A crisis of social reproduction is more than a grave threat to the existing social order, because there’s no guarantee that the alternative that will emerge is an improvement. More than anyone else, the left should know well that social collapse does not mean one’s preferred ideology will rise from the ashes. A focus on social reproduction has some implications for how we might combat hate and promote our solutions to this crisis proactively, and as part of a broader political coalition.

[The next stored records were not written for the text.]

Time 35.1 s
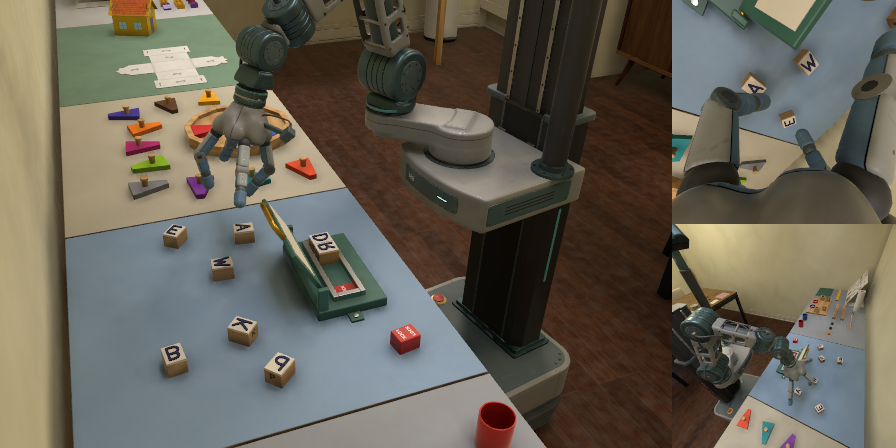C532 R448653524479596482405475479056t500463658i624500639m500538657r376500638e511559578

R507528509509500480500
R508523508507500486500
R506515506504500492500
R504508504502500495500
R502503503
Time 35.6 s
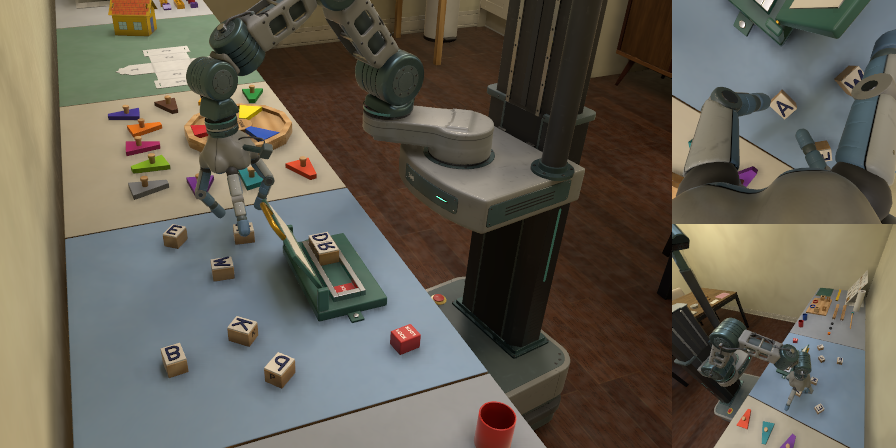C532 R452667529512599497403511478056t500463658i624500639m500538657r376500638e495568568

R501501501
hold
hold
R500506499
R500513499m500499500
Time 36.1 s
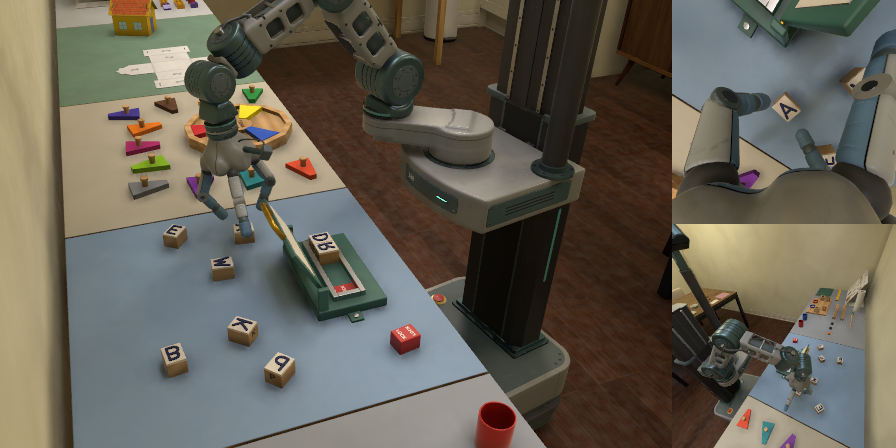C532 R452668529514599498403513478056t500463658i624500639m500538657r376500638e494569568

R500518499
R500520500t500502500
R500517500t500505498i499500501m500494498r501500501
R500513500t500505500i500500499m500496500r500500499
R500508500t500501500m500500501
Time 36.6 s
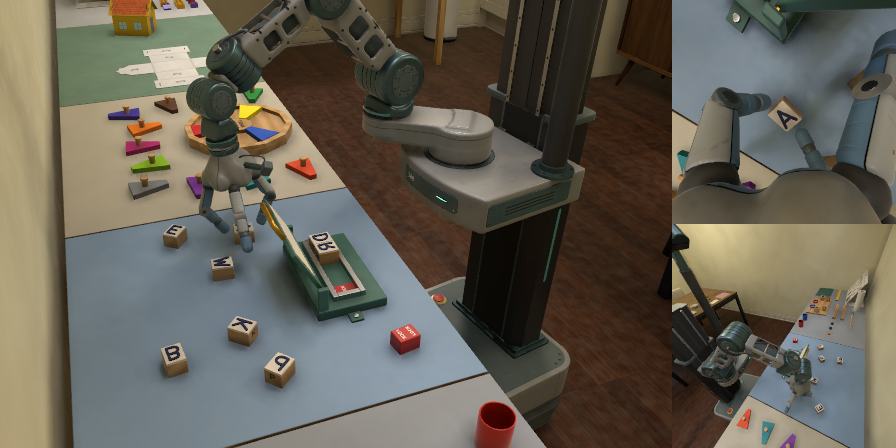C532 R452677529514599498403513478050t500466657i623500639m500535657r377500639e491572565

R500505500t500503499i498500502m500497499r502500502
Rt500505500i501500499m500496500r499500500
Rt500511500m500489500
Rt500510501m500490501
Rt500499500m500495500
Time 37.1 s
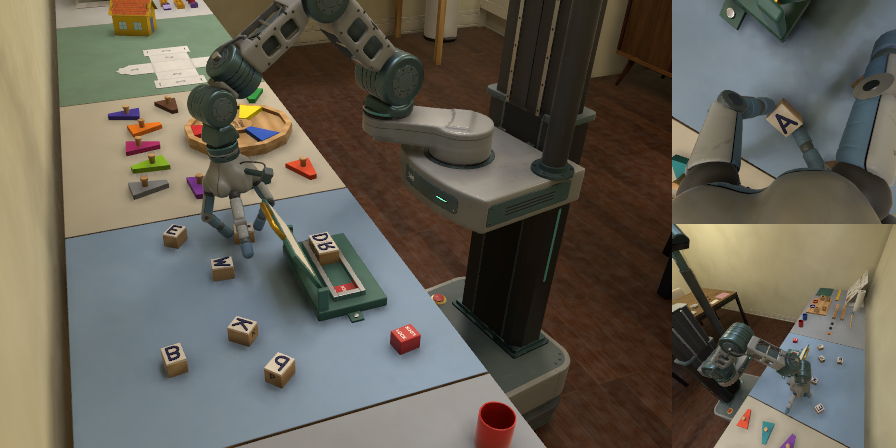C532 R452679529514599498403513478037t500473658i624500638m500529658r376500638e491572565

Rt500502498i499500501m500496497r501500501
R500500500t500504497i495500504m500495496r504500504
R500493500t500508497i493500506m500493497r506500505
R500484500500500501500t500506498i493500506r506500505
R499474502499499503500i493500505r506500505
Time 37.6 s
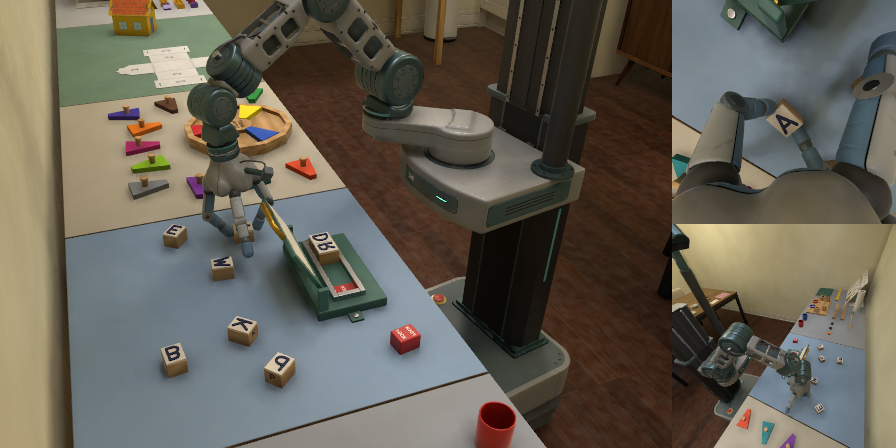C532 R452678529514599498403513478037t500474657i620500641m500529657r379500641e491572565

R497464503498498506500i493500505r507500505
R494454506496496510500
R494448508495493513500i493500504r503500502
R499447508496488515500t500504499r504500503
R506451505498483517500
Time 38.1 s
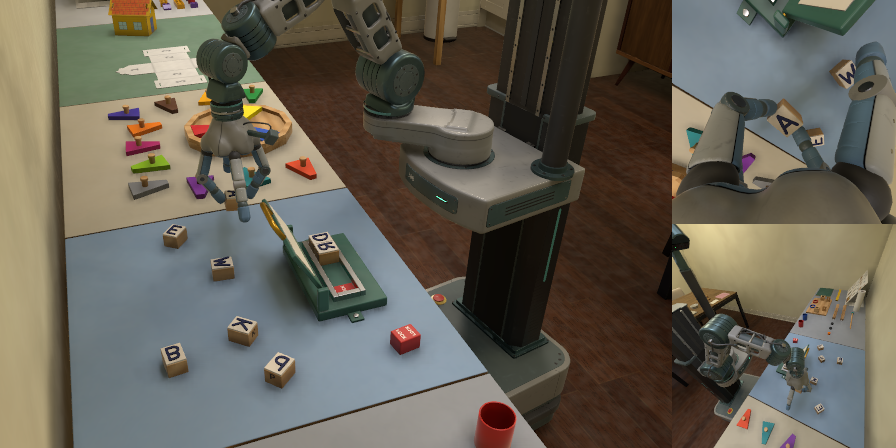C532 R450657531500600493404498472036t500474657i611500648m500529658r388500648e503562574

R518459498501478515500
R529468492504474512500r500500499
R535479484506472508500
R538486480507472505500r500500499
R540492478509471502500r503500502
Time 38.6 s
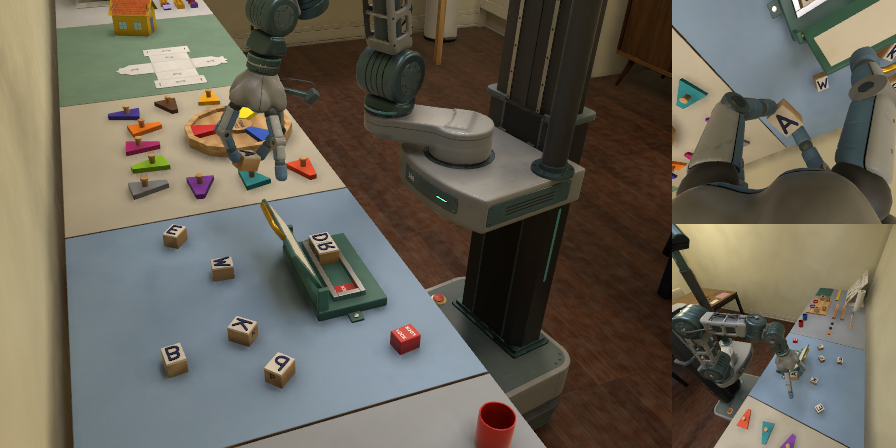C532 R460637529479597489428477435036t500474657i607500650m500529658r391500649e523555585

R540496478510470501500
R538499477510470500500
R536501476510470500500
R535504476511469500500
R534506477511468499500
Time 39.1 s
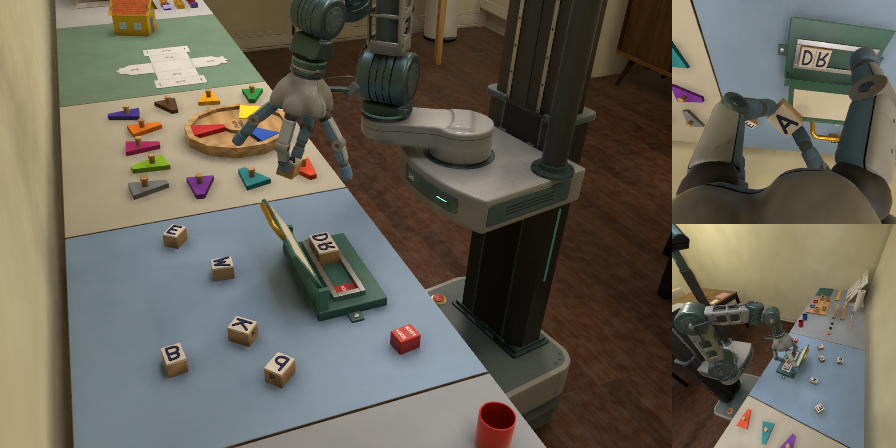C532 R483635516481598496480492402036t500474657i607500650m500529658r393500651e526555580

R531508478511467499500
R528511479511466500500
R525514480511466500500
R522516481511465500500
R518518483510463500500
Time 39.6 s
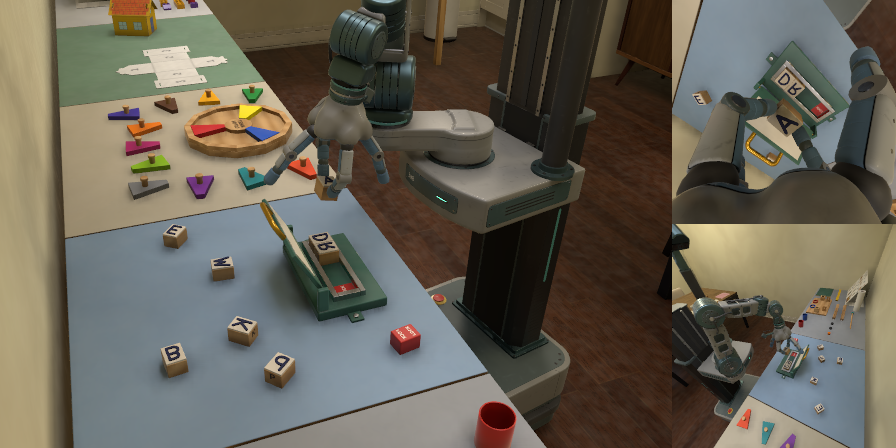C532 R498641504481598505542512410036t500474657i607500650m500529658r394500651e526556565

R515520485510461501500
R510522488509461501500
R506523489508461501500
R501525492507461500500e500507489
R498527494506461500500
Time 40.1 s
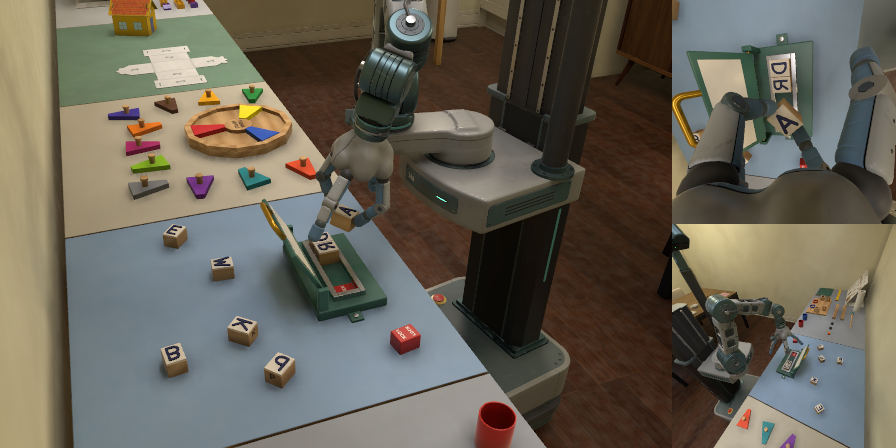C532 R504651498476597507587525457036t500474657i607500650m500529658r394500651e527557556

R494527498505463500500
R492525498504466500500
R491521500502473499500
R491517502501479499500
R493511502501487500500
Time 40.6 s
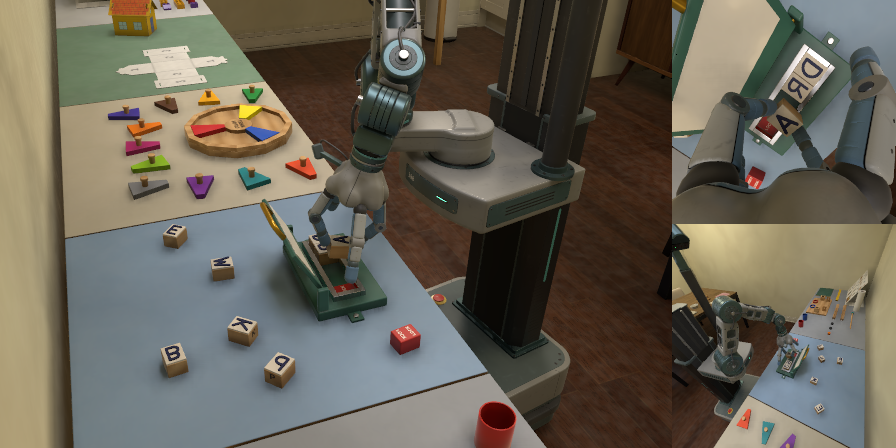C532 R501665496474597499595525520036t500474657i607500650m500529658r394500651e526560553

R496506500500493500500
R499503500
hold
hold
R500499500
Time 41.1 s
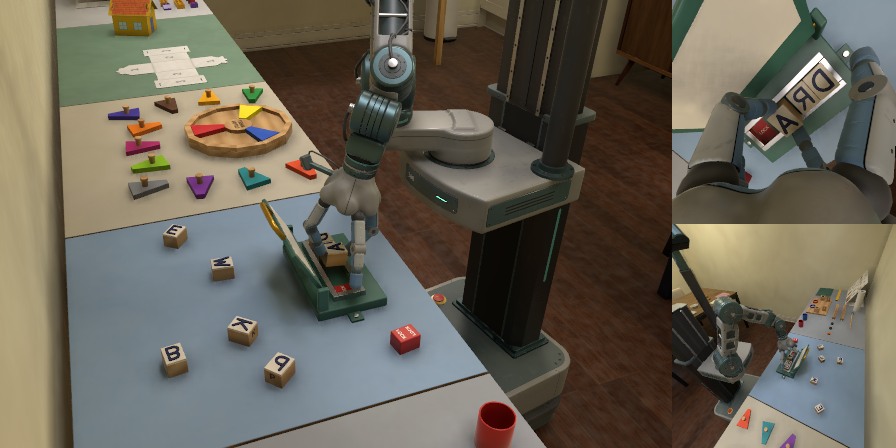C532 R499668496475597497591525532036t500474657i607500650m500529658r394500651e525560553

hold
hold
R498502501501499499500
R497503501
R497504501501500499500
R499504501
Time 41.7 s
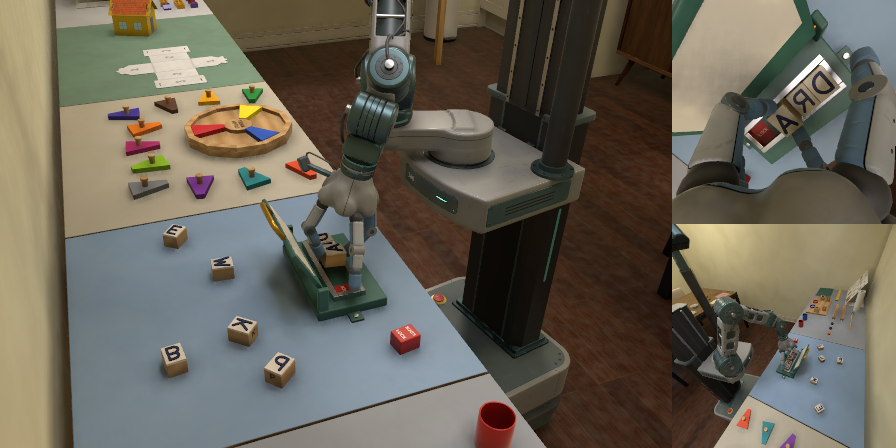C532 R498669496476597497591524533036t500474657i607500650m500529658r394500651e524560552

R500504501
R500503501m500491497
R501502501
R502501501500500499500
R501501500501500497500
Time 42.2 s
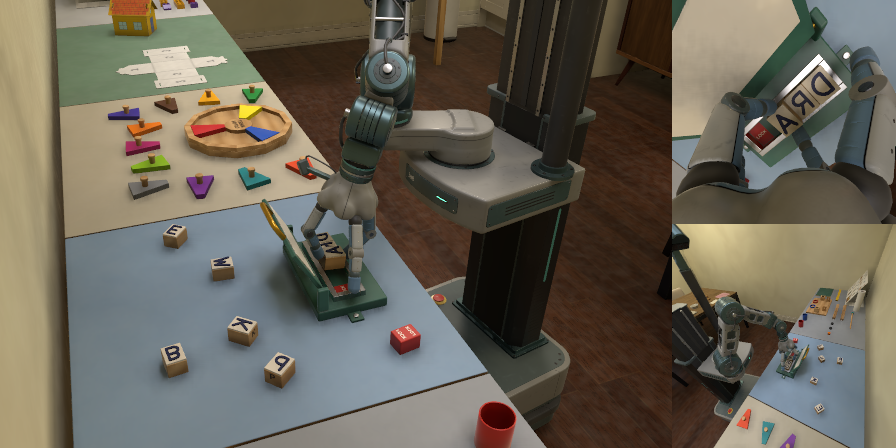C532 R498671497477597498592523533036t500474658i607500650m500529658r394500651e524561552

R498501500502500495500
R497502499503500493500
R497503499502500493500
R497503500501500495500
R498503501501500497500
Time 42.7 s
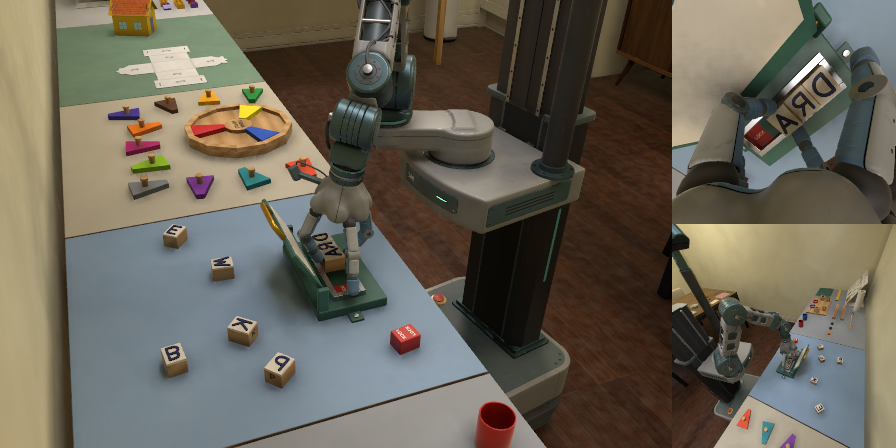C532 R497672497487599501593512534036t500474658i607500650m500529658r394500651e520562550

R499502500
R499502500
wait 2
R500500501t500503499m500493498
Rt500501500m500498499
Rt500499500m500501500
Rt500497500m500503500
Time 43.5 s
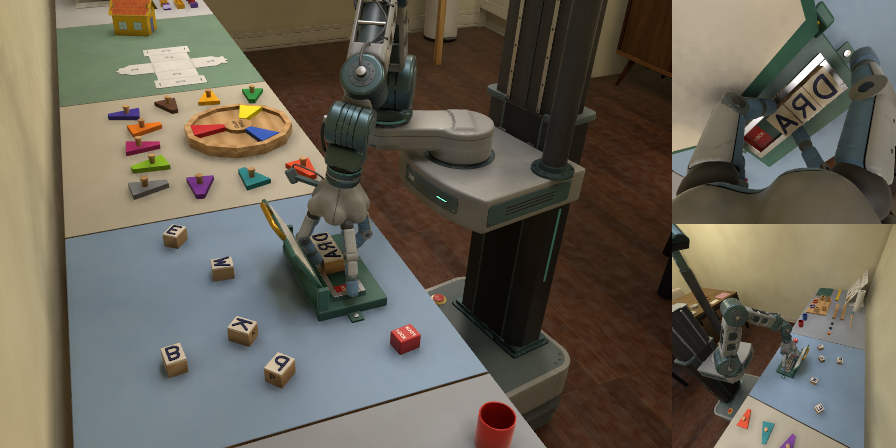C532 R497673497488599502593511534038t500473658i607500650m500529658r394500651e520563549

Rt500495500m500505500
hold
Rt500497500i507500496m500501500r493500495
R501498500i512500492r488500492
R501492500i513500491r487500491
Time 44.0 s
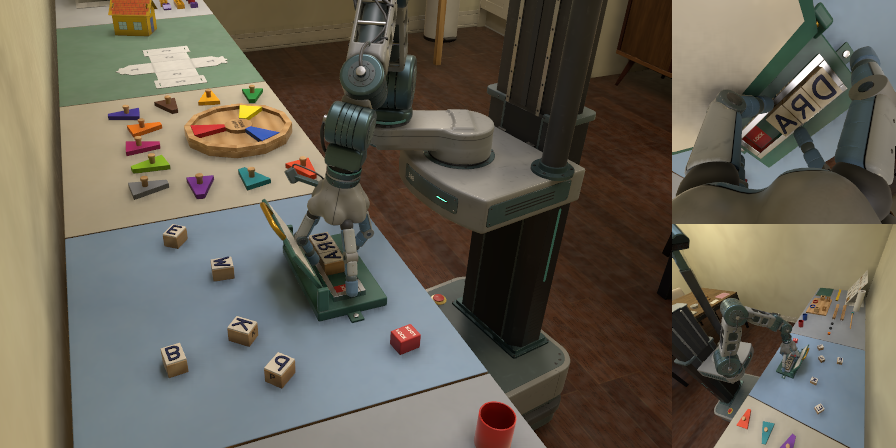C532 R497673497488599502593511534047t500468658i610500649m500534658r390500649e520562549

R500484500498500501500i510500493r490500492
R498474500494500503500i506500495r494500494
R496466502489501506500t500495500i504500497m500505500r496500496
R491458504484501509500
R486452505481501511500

Xenophobia and transphobia promise to protect people’s ability to reproduce their conceptions of America (or Britain or Germany) and womanhood. But while these concepts can be interlinked to everything about our lives, they aren’t the most important parts of who we are. The right promises you’ll feel like a man again? The left can give you more time with your family and friends thanks to a shorter work week. The right claims to “know what a woman is”— the left believes women should still be able to have jobs and bank accounts without their husbands’ permission. The right promises to protect you from immigrants “taking jobs”— the left can offer a world where you can pursue the job you want to without constantly pleading for the market to offer you an opportunity. The right promises you will be able to recreate the kind of person you believe you are and force your children into the same mold. The left can make it easier for you and your family to become who you want to be— to reproduce not the categories you have been given but the communities and convictions you have chosen.